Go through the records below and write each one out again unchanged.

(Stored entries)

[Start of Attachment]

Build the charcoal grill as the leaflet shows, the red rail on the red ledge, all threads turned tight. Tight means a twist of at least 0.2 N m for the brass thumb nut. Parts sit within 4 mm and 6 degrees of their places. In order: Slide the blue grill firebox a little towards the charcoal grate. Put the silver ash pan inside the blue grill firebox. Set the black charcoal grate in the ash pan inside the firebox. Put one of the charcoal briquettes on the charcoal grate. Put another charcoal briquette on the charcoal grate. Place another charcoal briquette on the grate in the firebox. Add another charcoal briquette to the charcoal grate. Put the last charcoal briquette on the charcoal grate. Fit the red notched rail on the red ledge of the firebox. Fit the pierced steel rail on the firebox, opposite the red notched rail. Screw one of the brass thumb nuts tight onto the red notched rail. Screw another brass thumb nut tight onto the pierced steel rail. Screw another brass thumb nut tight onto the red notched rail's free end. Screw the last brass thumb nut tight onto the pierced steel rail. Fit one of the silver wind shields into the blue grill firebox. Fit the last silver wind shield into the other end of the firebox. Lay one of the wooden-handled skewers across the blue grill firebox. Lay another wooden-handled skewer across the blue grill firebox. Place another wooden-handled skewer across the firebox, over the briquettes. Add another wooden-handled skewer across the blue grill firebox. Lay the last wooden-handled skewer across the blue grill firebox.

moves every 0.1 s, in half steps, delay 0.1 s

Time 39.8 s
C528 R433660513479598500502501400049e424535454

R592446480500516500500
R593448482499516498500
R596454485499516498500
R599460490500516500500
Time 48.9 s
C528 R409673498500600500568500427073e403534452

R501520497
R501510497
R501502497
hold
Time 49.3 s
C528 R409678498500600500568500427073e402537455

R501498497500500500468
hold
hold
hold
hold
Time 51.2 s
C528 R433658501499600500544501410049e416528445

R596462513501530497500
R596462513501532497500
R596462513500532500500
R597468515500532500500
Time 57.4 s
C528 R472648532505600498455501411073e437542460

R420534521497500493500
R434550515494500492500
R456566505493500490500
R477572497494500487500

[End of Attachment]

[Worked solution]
Build the charcoal grill as the leaflet shows, the red rail on the red ledge, all threads turned tight. Tight means a twist of at least 0.2 N m for the brass thumb nut. Parts sit within 4 mm and 6 degrees of their places. In order: Slide the blue grill firebox a little towards the charcoal grate. Put the silver ash pan inside the blue grill firebox. Set the black charcoal grate in the ash pan inside the firebox. Put one of the charcoal briquettes on the charcoal grate. Put another charcoal briquette on the charcoal grate. Place another charcoal briquette on the grate in the firebox. Add another charcoal briquette to the charcoal grate. Put the last charcoal briquette on the charcoal grate. Fit the red notched rail on the red ledge of the firebox. Fit the pierced steel rail on the firebox, opposite the red notched rail. Screw one of the brass thumb nuts tight onto the red notched rail. Screw another brass thumb nut tight onto the pierced steel rail. Screw another brass thumb nut tight onto the red notched rail's free end. Screw the last brass thumb nut tight onto the pierced steel rail. Fit one of the silver wind shields into the blue grill firebox. Fit the last silver wind shield into the other end of the firebox. Lay one of the wooden-handled skewers across the blue grill firebox. Lay another wooden-handled skewer across the blue grill firebox. Place another wooden-handled skewer across the firebox, over the briquettes. Add another wooden-handled skewer across the blue grill firebox. Lay the last wooden-handled skewer across the blue grill firebox.

moves every 0.1 s, in half steps, delay 0.1 s

Time 39.8 s
C528 R433660513479598500502501400049e424535454

R592446480500516500500
R593448482499516498500
R596454485499516498500
R599460490500516500500
Time 48.9 s
C528 R409673498500600500568500427073e403534452

R501520497
R501510497
R501502497
hold
Time 49.3 s
C528 R409678498500600500568500427073e402537455

R501498497500500500468
hold
hold
hold
hold
Time 51.2 s
C528 R433658501499600500544501410049e416528445

R596462513501530497500
R596462513501532497500
R596462513500532500500
R597468515500532500500
Time 57.4 s
C528 R472648532505600498455501411073e437542460

R420534521497500493500
R434550515494500492500
R456566505493500490500
R477572497494500487500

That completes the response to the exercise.